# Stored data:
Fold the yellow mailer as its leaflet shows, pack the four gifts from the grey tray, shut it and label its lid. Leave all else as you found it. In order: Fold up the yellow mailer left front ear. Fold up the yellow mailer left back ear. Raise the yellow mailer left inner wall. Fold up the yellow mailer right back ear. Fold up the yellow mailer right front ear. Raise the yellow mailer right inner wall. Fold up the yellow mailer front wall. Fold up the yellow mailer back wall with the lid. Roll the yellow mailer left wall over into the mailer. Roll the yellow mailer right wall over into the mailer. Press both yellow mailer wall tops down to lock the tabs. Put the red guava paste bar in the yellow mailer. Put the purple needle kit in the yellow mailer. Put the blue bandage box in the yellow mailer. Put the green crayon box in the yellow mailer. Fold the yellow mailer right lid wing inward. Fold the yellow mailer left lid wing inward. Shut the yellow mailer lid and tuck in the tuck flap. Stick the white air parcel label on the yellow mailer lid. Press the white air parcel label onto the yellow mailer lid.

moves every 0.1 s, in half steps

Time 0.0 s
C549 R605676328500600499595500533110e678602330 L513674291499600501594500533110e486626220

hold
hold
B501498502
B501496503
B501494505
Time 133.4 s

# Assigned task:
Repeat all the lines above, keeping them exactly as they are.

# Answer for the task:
Fold the yellow mailer as its leaflet shows, pack the four gifts from the grey tray, shut it and label its lid. Leave all else as you found it. In order: Fold up the yellow mailer left front ear. Fold up the yellow mailer left back ear. Raise the yellow mailer left inner wall. Fold up the yellow mailer right back ear. Fold up the yellow mailer right front ear. Raise the yellow mailer right inner wall. Fold up the yellow mailer front wall. Fold up the yellow mailer back wall with the lid. Roll the yellow mailer left wall over into the mailer. Roll the yellow mailer right wall over into the mailer. Press both yellow mailer wall tops down to lock the tabs. Put the red guava paste bar in the yellow mailer. Put the purple needle kit in the yellow mailer. Put the blue bandage box in the yellow mailer. Put the green crayon box in the yellow mailer. Fold the yellow mailer right lid wing inward. Fold the yellow mailer left lid wing inward. Shut the yellow mailer lid and tuck in the tuck flap. Stick the white air parcel label on the yellow mailer lid. Press the white air parcel label onto the yellow mailer lid.

moves every 0.1 s, in half steps

Time 0.0 s
C549 R605676328500600499595500533110e678602330 L513674291499600501594500533110e486626220

hold
hold
B501498502
B501496503
B501494505
Time 133.4 s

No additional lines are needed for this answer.